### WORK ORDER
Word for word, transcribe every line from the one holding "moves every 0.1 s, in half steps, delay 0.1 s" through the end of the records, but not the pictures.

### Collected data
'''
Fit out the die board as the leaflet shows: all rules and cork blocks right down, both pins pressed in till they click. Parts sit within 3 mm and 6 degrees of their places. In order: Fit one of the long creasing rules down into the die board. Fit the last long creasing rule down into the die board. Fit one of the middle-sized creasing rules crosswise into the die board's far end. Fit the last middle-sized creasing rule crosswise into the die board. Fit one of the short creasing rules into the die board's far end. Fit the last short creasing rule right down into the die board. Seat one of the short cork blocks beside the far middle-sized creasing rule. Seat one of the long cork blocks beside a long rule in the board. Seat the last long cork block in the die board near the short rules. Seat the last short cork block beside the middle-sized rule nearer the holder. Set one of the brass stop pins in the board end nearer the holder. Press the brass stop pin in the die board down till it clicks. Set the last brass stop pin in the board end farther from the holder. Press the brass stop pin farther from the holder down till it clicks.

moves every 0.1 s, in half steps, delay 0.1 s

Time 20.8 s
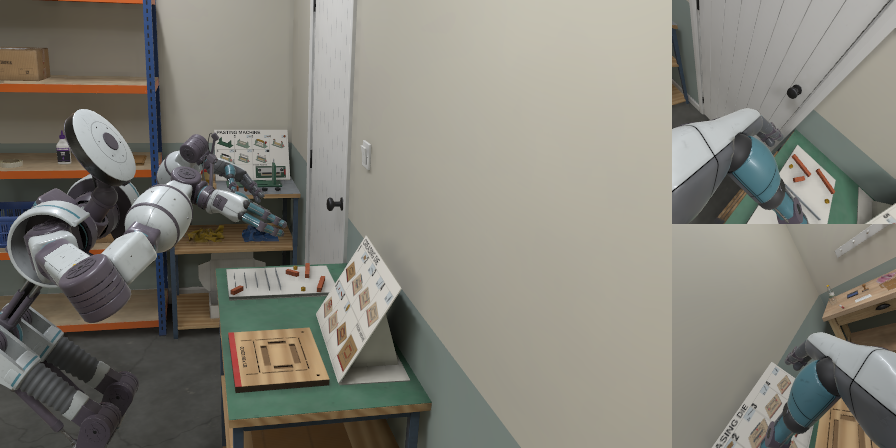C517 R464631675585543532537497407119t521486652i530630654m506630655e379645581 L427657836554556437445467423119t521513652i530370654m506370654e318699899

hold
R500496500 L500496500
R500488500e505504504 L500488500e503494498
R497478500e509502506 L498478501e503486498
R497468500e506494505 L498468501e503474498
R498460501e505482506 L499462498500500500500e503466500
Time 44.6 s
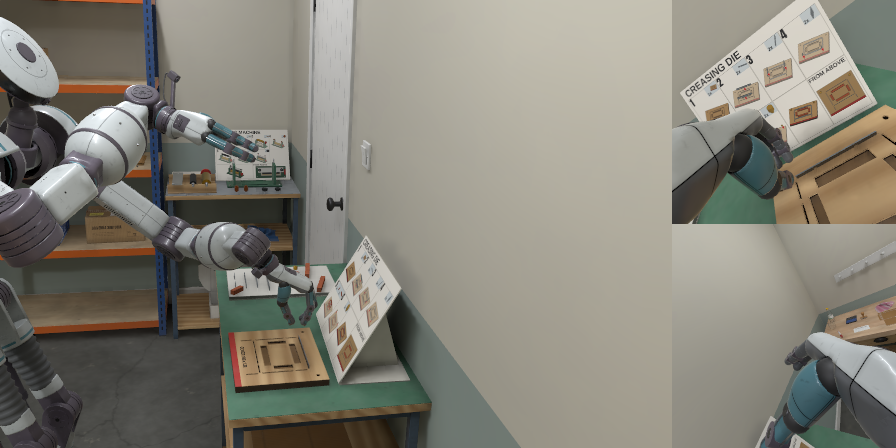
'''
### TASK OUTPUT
moves every 0.1 s, in half steps, delay 0.1 s

Time 20.8 s
C517 R464631675585543532537497407119t521486652i530630654m506630655e379645581 L427657836554556437445467423119t521513652i530370654m506370654e318699899

hold
R500496500 L500496500
R500488500e505504504 L500488500e503494498
R497478500e509502506 L498478501e503486498
R497468500e506494505 L498468501e503474498
R498460501e505482506 L499462498500500500500e503466500
Time 44.6 s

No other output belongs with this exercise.